US's Three Largest Public Pension Funds Oppose SpaceX's 'Excessive' Control Structure

N.R. Finch
Published 2026-05-14About 15 min read

According to an exclusive Reuters report, the leaders of three major U.S. public pension funds have jointly written a letter to Musk, expressing serious concerns about the "extreme" ownership and control structure adopted by SpaceX for its upcoming public listing, urging him to remove provisions that will harm shareholder protection rights.

"Our letter aims to express serious concerns about the new extreme governance structure and related provisions that Space X intends to disclose in its registration statement," wrote New York State Comptroller Thomas DiNapoli, New York City Comptroller Mark Levine, and California Public Employees' Retirement System (CalPERS) CEO Marcie Frost in this joint letter reviewed by Reuters. The letter was sent to Musk personally on Wednesday.

The three officials, on behalf of the pension systems that manage a combined total of over $1 trillion in retirement assets, all rank among the four largest public pension plans in the United States.

"The most management-friendly public listing structure in history"

The three parties wrote in the letter that Space X's IPO "will constitute the most management-friendly governance structure ever in the U.S. public markets at this scale." They cited reports in the media, including Reuters, on the confidential registration submission documents that Space X secretly submitted to regulatory authorities and specifically listed the following main issues:

  • Super voting rights: Musk controls the voting rights of the company's stock through Class B shares, and the board of directors can only remove him as CEO by voting by Class B shareholders, with the actual voting rights being controlled by Musk himself.

  • Controlled company exemption: Space X plans to adopt the identity of a "controlled company," thereby bypassing regulatory requirements for the majority of independent directors, independent compensation committees, and nominating committees.

  • Mandatory arbitration clause: Space X plans to include a mandatory requirement for shareholders in the company's bylaws to submit federal securities law claims to arbitration, becoming the first large U.S. public company to adopt this arrangement, effectively depriving investors of the right to bring class action lawsuits.

  • Extremely high litigation threshold: Space X has relocated to Texas, where new local laws allow companies to require shareholders to hold up to 3% of the circulating shares to bring derivative lawsuits. Based on Space X's current valuation, this threshold would require holdings of tens of billions of dollars—pension officials point out that, in reality, only Musk himself can meet this standard.

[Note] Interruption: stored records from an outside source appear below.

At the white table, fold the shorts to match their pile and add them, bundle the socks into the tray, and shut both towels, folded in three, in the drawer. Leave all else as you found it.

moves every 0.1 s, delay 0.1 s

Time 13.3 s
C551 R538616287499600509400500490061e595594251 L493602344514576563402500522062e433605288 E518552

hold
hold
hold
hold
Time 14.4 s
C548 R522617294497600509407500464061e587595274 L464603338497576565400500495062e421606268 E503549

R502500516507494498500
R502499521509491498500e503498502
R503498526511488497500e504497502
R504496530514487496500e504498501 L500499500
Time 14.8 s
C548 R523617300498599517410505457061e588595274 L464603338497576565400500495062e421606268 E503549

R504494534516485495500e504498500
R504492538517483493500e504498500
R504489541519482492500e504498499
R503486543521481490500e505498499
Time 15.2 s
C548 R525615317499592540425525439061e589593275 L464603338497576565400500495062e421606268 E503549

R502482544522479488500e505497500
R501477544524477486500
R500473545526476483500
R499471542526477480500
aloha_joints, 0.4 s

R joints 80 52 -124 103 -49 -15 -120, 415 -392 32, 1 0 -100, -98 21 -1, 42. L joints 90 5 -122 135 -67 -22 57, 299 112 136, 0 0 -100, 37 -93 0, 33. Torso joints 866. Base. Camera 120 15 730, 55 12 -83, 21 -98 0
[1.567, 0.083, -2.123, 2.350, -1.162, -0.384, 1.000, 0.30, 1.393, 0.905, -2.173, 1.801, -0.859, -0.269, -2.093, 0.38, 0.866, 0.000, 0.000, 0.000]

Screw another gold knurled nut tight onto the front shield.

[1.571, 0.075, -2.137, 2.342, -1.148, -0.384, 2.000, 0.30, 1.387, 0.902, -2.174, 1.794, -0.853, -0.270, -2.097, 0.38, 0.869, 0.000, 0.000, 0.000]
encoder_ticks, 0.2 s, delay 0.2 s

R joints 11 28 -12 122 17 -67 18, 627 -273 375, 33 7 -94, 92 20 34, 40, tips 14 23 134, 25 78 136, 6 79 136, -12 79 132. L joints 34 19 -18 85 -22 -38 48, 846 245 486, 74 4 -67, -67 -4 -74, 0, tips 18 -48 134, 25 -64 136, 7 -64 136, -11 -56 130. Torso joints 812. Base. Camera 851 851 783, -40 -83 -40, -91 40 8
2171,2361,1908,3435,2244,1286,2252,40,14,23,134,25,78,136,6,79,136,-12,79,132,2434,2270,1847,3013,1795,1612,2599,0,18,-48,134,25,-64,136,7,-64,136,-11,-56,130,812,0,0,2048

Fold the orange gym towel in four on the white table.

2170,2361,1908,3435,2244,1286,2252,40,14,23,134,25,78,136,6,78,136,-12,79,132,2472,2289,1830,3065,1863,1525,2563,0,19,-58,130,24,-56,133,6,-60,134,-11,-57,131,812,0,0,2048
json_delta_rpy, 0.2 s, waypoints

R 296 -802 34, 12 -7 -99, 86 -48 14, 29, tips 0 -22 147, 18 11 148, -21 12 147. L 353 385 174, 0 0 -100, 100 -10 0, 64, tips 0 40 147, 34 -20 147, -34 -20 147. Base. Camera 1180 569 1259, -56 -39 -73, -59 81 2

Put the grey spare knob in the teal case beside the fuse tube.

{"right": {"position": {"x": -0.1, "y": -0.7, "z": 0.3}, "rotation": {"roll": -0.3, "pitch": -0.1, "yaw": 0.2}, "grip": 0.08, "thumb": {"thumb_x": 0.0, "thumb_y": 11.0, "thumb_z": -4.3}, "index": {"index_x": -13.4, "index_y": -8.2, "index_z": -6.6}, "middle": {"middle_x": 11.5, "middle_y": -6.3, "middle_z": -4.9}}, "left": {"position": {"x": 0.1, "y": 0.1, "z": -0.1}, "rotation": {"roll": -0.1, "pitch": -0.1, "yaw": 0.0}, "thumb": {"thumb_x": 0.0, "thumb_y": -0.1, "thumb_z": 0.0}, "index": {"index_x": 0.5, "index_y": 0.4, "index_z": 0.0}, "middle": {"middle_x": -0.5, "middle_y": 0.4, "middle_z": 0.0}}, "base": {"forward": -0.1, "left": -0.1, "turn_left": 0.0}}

Space X is seeking to be included in the Nasdaq 100 Index (NDX) in advance; if successful, New York and California pension systems will passively hold Space X shares through passive index allocation, regardless of their governance stance.

The letter states: "Because Space X is about to occupy a systematically important position in the public market and become an inescapable position in our investment portfolio through index inclusion, its governance structure should at least adhere to the basic protection standards relied upon by long-term institutional capital, rather than attempting to weaken these standards."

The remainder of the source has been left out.